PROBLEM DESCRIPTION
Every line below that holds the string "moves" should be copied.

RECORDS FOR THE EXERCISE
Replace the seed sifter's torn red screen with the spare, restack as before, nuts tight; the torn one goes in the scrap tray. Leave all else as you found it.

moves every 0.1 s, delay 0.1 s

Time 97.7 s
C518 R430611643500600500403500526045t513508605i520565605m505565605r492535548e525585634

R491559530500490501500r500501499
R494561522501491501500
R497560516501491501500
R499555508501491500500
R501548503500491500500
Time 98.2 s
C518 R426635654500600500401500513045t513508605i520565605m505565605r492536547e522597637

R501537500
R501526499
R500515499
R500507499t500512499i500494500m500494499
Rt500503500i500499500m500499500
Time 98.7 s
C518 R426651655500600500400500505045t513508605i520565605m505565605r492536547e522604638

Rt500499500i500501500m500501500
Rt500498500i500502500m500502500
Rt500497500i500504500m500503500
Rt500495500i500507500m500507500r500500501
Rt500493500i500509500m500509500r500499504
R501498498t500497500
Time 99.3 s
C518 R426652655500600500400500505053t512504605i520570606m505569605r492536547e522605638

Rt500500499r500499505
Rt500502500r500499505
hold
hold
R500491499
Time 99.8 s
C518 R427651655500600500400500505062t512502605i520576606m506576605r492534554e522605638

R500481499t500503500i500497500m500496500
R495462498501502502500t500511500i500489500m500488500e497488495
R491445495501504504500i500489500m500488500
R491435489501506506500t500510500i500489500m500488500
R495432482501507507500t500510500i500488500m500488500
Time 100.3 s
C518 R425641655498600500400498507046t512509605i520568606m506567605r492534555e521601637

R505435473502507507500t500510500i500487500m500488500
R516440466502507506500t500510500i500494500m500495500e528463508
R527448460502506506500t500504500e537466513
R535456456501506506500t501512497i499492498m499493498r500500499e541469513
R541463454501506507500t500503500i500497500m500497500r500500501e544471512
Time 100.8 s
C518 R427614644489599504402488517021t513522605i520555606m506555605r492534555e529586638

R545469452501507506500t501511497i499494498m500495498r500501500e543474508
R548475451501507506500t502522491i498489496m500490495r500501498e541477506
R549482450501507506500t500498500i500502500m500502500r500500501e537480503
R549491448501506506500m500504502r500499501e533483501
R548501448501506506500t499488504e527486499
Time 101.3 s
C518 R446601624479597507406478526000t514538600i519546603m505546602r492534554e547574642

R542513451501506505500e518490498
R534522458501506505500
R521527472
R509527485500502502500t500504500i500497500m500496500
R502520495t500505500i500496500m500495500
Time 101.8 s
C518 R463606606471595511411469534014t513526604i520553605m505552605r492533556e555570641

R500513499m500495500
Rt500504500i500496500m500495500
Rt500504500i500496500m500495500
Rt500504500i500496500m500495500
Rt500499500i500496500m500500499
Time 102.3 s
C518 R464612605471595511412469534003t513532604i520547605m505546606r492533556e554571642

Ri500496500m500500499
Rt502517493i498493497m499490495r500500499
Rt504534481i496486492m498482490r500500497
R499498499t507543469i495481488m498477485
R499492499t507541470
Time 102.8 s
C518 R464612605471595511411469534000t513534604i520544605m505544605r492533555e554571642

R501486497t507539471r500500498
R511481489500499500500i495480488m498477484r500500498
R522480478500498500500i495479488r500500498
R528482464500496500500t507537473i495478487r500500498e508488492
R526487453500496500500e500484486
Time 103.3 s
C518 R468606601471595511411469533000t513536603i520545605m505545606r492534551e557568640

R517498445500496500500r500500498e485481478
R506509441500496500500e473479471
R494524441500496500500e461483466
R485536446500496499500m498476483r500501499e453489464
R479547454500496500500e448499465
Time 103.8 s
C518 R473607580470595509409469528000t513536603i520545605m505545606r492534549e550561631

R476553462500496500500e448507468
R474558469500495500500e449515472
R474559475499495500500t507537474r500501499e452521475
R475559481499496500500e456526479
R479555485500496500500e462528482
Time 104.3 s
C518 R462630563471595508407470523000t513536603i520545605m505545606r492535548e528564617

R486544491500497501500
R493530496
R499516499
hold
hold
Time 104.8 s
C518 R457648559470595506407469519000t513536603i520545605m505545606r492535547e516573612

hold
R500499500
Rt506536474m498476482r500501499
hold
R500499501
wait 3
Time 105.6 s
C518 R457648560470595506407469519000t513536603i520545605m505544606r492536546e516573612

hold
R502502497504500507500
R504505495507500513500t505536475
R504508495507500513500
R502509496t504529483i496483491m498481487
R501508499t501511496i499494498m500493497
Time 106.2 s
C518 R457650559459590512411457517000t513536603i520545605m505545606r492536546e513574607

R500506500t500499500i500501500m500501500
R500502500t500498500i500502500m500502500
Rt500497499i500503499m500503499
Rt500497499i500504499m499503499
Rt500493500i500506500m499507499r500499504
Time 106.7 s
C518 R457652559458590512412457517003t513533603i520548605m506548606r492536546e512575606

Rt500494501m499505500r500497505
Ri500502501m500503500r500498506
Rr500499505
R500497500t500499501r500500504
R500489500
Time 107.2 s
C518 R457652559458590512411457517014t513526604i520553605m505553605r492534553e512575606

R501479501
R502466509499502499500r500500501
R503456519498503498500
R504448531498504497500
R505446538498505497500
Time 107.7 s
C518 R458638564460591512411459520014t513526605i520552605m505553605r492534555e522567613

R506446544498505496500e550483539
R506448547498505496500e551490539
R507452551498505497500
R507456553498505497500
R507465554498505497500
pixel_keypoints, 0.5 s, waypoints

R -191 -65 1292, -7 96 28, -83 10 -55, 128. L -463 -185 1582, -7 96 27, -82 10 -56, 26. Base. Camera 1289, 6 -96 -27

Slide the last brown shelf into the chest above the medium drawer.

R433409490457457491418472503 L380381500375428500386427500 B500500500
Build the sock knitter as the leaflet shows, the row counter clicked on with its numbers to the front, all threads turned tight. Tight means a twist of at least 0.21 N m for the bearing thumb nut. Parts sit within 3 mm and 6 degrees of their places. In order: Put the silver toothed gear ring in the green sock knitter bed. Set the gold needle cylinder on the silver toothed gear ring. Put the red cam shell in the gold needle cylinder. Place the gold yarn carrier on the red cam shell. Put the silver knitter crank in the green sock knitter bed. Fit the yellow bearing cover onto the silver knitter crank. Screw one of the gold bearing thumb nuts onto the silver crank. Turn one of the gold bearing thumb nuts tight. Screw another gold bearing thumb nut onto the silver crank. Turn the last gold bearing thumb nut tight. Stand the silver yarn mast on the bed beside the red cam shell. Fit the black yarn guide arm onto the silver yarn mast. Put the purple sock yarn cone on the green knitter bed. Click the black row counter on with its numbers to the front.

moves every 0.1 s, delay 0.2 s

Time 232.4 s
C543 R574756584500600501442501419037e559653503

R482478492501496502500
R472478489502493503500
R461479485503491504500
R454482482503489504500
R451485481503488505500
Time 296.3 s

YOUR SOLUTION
moves every 0.1 s, delay 0.1 s
moves every 0.1 s, delay 0.2 s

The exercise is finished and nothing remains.